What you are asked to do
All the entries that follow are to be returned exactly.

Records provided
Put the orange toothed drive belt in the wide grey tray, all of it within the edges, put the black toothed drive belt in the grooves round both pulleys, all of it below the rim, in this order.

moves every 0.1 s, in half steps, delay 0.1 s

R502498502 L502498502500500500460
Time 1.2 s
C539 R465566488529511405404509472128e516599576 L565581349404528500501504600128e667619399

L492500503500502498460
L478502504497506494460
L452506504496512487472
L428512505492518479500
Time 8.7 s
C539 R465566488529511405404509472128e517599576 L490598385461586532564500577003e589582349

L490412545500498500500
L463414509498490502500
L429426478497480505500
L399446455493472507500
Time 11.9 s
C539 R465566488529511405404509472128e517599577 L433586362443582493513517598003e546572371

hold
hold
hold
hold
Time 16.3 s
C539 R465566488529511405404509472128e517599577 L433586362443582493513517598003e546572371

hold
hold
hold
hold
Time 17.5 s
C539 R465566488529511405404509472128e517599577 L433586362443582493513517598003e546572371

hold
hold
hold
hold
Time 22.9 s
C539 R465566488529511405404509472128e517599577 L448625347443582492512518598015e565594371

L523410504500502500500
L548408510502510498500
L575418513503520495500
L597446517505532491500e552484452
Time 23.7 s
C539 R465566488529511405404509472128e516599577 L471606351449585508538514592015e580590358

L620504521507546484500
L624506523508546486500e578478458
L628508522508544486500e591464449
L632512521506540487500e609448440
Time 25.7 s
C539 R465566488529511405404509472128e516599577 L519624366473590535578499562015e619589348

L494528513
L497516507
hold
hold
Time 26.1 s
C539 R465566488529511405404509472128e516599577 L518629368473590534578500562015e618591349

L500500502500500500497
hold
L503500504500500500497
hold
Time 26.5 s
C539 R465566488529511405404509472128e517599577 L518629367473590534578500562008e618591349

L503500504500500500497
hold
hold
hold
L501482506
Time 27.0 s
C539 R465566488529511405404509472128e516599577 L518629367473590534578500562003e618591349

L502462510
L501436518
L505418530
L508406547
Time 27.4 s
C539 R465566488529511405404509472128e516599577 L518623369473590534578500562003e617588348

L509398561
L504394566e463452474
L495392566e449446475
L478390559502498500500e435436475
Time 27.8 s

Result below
Put the orange toothed drive belt in the wide grey tray, all of it within the edges, put the black toothed drive belt in the grooves round both pulleys, all of it below the rim, in this order.

moves every 0.1 s, in half steps, delay 0.1 s

R502498502 L502498502500500500460
Time 1.2 s
C539 R465566488529511405404509472128e516599576 L565581349404528500501504600128e667619399

L492500503500502498460
L478502504497506494460
L452506504496512487472
L428512505492518479500
Time 8.7 s
C539 R465566488529511405404509472128e517599576 L490598385461586532564500577003e589582349

L490412545500498500500
L463414509498490502500
L429426478497480505500
L399446455493472507500
Time 11.9 s
C539 R465566488529511405404509472128e517599577 L433586362443582493513517598003e546572371

hold
hold
hold
hold
Time 16.3 s
C539 R465566488529511405404509472128e517599577 L433586362443582493513517598003e546572371

hold
hold
hold
hold
Time 17.5 s
C539 R465566488529511405404509472128e517599577 L433586362443582493513517598003e546572371

hold
hold
hold
hold
Time 22.9 s
C539 R465566488529511405404509472128e517599577 L448625347443582492512518598015e565594371

L523410504500502500500
L548408510502510498500
L575418513503520495500
L597446517505532491500e552484452
Time 23.7 s
C539 R465566488529511405404509472128e516599577 L471606351449585508538514592015e580590358

L620504521507546484500
L624506523508546486500e578478458
L628508522508544486500e591464449
L632512521506540487500e609448440
Time 25.7 s
C539 R465566488529511405404509472128e516599577 L519624366473590535578499562015e619589348

L494528513
L497516507
hold
hold
Time 26.1 s
C539 R465566488529511405404509472128e516599577 L518629368473590534578500562015e618591349

L500500502500500500497
hold
L503500504500500500497
hold
Time 26.5 s
C539 R465566488529511405404509472128e517599577 L518629367473590534578500562008e618591349

L503500504500500500497
hold
hold
hold
L501482506
Time 27.0 s
C539 R465566488529511405404509472128e516599577 L518629367473590534578500562003e618591349

L502462510
L501436518
L505418530
L508406547
Time 27.4 s
C539 R465566488529511405404509472128e516599577 L518623369473590534578500562003e617588348

L509398561
L504394566e463452474
L495392566e449446475
L478390559502498500500e435436475
Time 27.8 s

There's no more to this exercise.